Electrical properties of mid‐ocean ridge basalt and implications for the structure of the upper oceanic crust in Hole 504B

Abstract

The electrical resistivity, porosity, and cation exchange capacity (CEC) of mid‐ocean ridge basalt (MORB) samples from Deep Sea Drilling Project hole 504B have been measured in the laboratory. The presence of chlorites, zeolites and particularly smectites as alteration products of MORB is reflected by high values of CEC, with high and uniform CEC values in the massive units of layers 2A and 2B, and even higher values in the pillows.

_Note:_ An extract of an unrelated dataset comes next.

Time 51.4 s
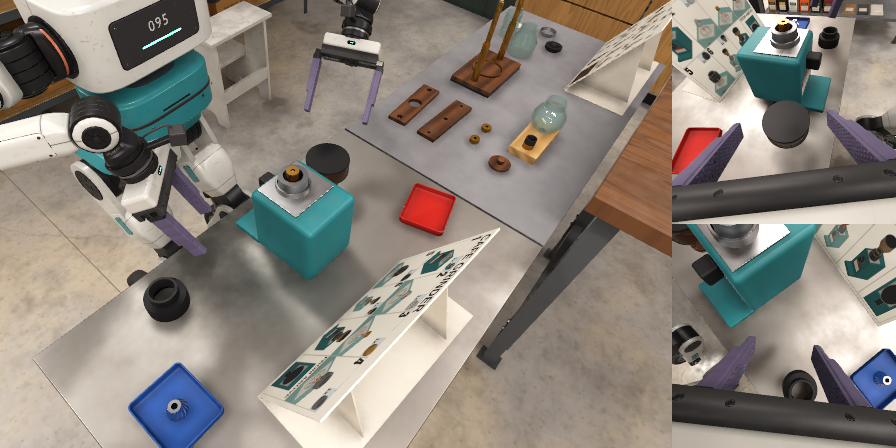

The porosity and the “intrinsic” formation factor are related, in the massive units, by an inverse power law similar to Archie's formula, with m = 1.0 and a = 10.0. Such a low m value equates to current conduction in cracks and microcracks present at mineral scale throughout the rock. During leg 111 of the Ocean Drilling Program, the Joides Resolution D.V. returned in the equatorial Pacific to deepen hole 504B and to perform a series of downhole experiments. A continuous electrical resistivity profile permitted to discriminate the large‐scale seismic layers of the upper oceanic crust and to isolate individual lithologic units. In the extrusive part of the crust, the massive flows (10‐m‐thick or more) are found to constitute permeability barriers and, subsequently, to constrain fluid circulation. Within layer 2A, the massive flows of unit 2D are associated with the underpressured aquifer located underneath, within Unit 3. In layer 2B, unit 27 is the boundary between low‐temperature, seawater alteration facies of basalt, and higher‐temperature alteration phases. This relationship between morphology, hydrological regime, and therefore alteration of the basaltic basement is proposed to be related to the accretion process of the upper oceanic crust. The porosity estimate derived from in situ measurements of electrical resistivity is reduced when accounting for surface conduction, with high values computed in layer 2A only. A permeability profile computed on the basis of in situ resistivity measurements reproduces those obtained in situ from packer experiments, and therefore provides a key to the low‐permeability high‐“apparent”‐porosity paradox obtained in the past.